Jem seemed to struggle with the formation of words for a moment. He moved his tongue around his mouth and over his teeth, before finally bringing his fingers to his lips. “Presently, it’s all in my head, making it feel strangely thick. I would not describe it as a particularly pleasurable—Oh! Oh, wait. It’s spreading.” He stretched out his arms and proceeded to weave patterns in the air with his digits. “That is curious, and—” He brought the bag back to his mouth and took another few deep inhalations. “It is most curiously pleasant, especially in the extremities. I don’t quite know how to best describe it.”

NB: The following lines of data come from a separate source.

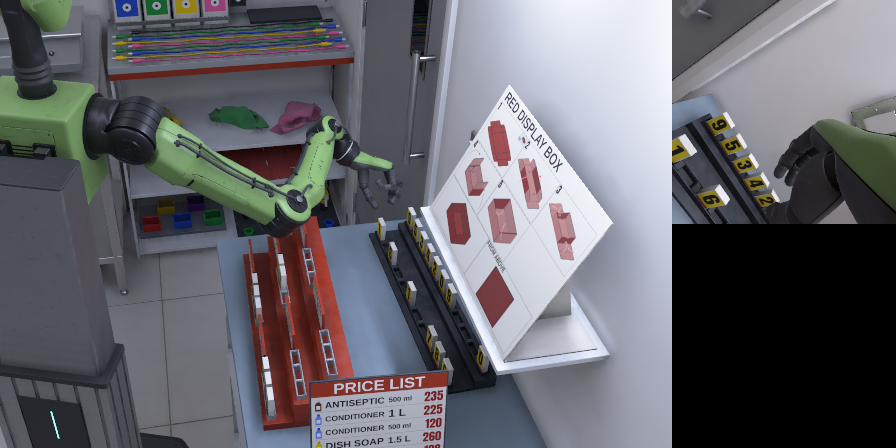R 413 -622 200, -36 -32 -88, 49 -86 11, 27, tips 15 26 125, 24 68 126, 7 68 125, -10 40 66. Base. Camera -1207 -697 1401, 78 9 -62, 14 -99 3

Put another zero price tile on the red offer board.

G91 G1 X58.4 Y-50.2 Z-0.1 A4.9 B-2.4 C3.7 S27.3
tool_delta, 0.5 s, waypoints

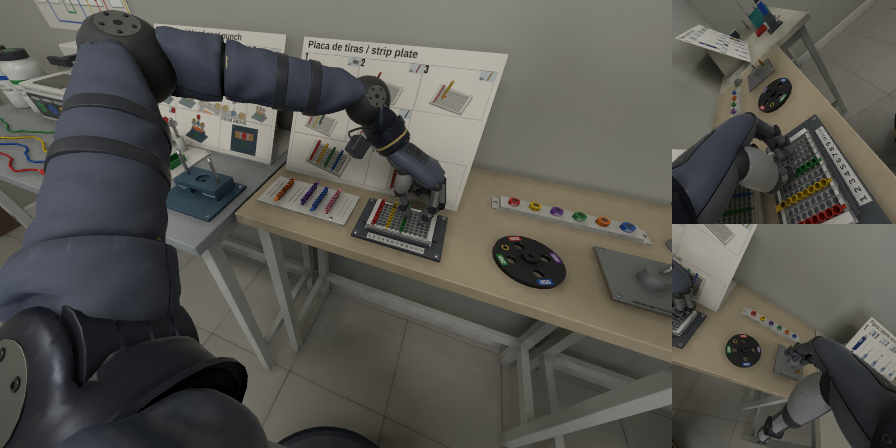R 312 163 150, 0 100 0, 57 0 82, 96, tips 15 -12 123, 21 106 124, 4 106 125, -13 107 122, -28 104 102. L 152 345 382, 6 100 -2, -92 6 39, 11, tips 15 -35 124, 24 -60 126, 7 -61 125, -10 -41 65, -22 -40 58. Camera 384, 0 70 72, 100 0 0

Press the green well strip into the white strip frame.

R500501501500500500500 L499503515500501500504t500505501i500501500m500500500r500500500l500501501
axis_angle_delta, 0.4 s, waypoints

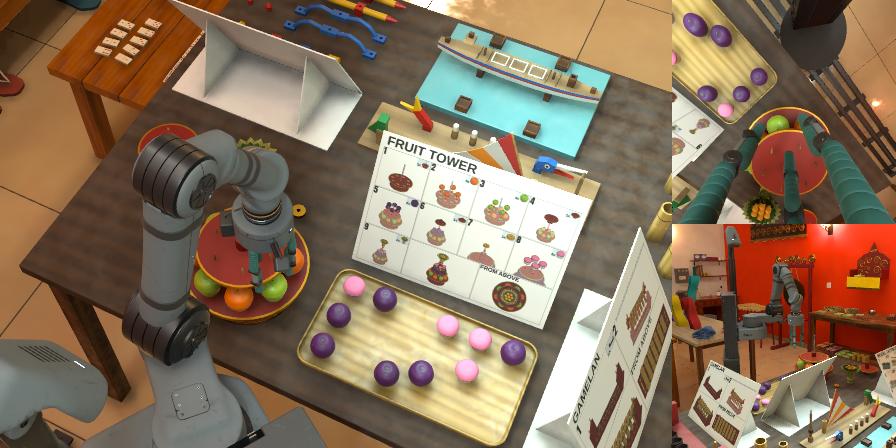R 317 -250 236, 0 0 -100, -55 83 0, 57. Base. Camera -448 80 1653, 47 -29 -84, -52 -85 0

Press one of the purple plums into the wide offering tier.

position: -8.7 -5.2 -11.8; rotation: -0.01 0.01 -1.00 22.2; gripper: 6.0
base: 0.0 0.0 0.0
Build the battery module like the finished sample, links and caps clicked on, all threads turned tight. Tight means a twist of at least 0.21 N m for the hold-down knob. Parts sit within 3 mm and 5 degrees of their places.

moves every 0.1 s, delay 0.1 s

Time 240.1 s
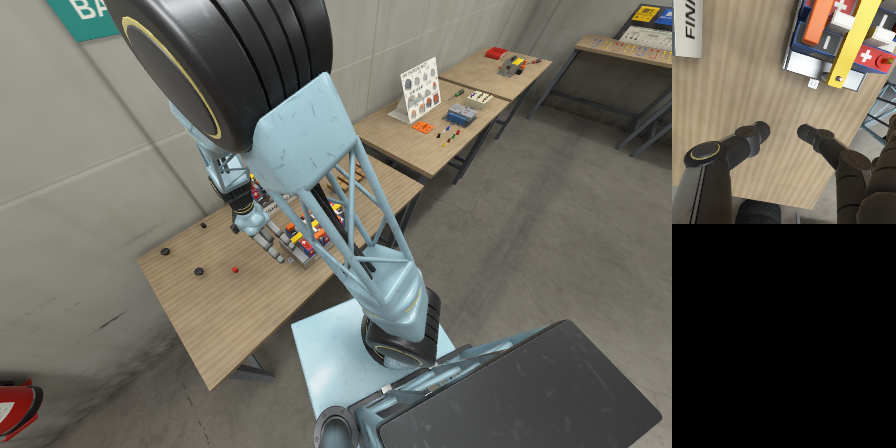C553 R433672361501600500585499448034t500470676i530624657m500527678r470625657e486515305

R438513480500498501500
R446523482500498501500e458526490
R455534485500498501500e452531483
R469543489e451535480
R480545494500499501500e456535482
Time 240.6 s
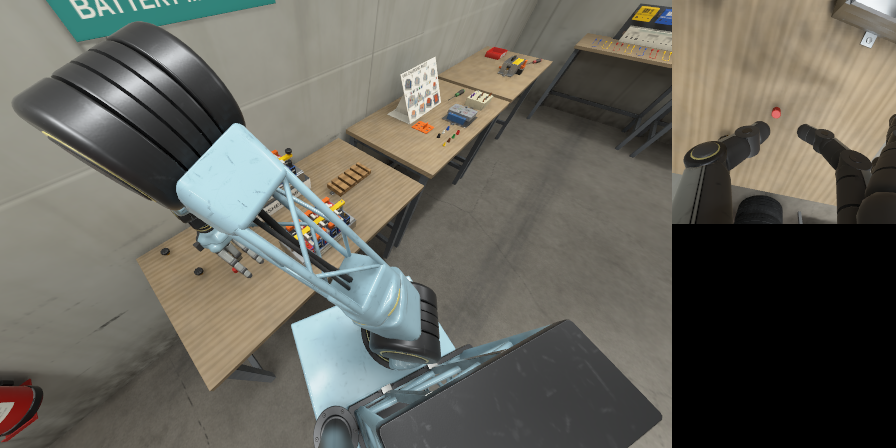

“All of your extremities or just some of them?” Eliza enquired, while doing her best to both keep an eye on him and transcribe his thoughts precisely and concisely. The nib of his pencil was worn and made her writing smudgy, but there was no pen or ink to hand.
“Most all.” Jem continued to weave his patterns for several moments. “It subsides disappointingly quickly. I suppose this is why Davy reports inhaling for up to twenty minutes. It is curiously freeing though.” He seemed to be fighting to spit out his words now. “My mind is quite open. There are so many thoughts. Such clarity.” He took yet another draft.